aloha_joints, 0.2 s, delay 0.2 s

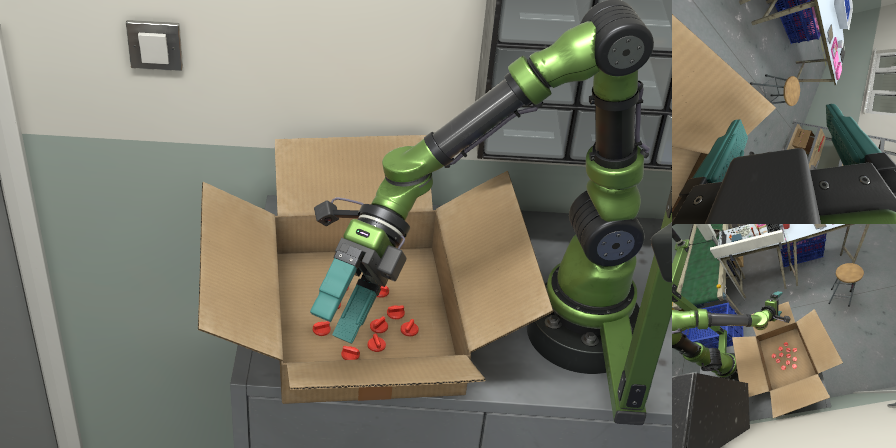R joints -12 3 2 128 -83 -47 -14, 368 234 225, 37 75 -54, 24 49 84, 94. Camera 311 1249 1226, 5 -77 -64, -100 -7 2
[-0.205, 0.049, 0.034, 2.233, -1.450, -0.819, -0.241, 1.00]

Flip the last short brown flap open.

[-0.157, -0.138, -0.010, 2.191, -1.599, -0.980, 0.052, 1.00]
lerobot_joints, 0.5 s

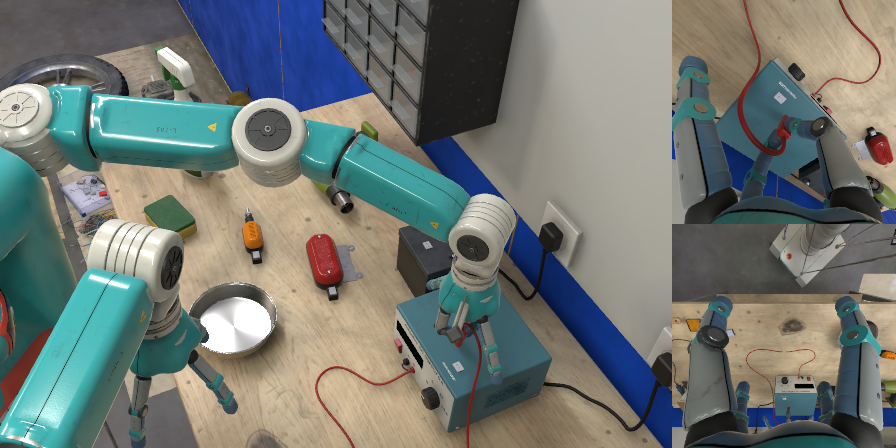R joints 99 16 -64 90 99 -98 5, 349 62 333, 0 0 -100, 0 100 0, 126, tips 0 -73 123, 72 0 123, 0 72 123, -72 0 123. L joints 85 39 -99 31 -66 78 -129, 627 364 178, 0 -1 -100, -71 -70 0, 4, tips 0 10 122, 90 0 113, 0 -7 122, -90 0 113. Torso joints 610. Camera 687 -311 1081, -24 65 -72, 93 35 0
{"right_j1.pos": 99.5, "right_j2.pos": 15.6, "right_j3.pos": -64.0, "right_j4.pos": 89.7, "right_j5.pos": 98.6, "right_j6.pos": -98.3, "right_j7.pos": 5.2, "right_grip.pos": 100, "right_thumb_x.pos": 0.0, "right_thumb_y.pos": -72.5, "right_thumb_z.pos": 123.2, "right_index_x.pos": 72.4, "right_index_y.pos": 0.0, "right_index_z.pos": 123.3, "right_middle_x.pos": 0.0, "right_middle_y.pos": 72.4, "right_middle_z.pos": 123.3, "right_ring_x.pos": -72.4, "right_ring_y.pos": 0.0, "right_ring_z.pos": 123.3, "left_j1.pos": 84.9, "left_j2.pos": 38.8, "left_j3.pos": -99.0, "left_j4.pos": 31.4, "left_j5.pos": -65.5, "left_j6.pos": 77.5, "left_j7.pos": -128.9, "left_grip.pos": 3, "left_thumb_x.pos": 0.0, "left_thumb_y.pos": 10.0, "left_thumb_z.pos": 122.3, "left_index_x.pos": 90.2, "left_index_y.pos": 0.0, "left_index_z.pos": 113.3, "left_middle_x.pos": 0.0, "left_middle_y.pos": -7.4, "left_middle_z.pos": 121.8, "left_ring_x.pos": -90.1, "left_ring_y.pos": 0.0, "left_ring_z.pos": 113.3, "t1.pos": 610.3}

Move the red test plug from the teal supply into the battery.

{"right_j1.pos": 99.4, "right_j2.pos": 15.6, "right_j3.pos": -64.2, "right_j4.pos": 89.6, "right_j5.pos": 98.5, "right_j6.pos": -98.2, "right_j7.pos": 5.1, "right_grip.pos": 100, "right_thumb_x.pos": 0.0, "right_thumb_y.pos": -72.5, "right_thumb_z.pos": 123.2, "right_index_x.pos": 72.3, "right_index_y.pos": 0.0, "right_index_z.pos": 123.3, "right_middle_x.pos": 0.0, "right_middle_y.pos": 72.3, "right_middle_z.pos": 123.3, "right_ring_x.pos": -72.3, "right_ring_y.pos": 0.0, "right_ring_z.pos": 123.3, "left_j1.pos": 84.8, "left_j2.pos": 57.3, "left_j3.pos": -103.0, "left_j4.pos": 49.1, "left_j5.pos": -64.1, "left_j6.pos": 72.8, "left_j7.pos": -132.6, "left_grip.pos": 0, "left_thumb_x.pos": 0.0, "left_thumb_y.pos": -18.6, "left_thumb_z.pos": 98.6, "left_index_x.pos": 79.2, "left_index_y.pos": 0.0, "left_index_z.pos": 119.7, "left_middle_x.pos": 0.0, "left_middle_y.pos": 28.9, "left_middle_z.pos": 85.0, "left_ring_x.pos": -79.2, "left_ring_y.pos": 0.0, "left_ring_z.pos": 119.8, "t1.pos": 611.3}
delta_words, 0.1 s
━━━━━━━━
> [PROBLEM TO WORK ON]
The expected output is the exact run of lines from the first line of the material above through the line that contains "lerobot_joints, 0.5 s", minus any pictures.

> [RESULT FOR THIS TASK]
aloha_joints, 0.2 s, delay 0.2 s

R joints -12 3 2 128 -83 -47 -14, 368 234 225, 37 75 -54, 24 49 84, 94. Camera 311 1249 1226, 5 -77 -64, -100 -7 2
[-0.205, 0.049, 0.034, 2.233, -1.450, -0.819, -0.241, 1.00]

Flip the last short brown flap open.

[-0.157, -0.138, -0.010, 2.191, -1.599, -0.980, 0.052, 1.00]
lerobot_joints, 0.5 s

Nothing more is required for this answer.